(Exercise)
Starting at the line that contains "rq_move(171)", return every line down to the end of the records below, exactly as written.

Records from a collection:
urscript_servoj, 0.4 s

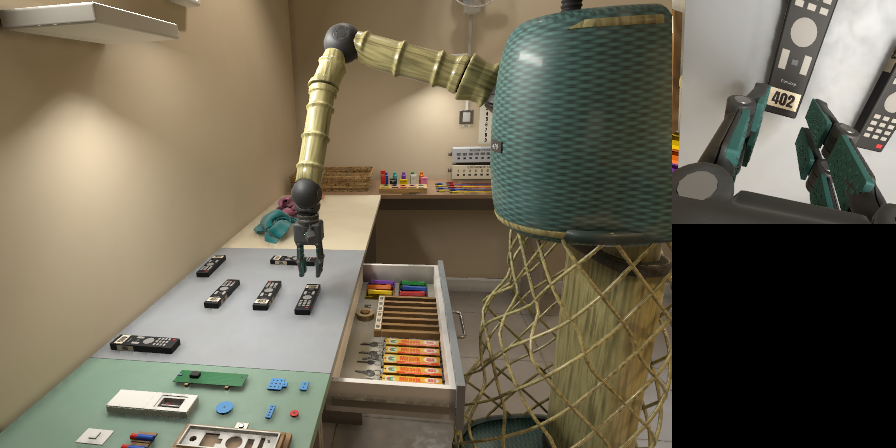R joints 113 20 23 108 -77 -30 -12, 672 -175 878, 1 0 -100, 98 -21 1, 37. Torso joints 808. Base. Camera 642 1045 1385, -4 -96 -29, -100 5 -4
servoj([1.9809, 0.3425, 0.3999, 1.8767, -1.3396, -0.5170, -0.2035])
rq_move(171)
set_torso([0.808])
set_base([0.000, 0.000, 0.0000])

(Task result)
rq_move(171)
set_torso([0.808])
set_base([0.000, 0.000, 0.0000])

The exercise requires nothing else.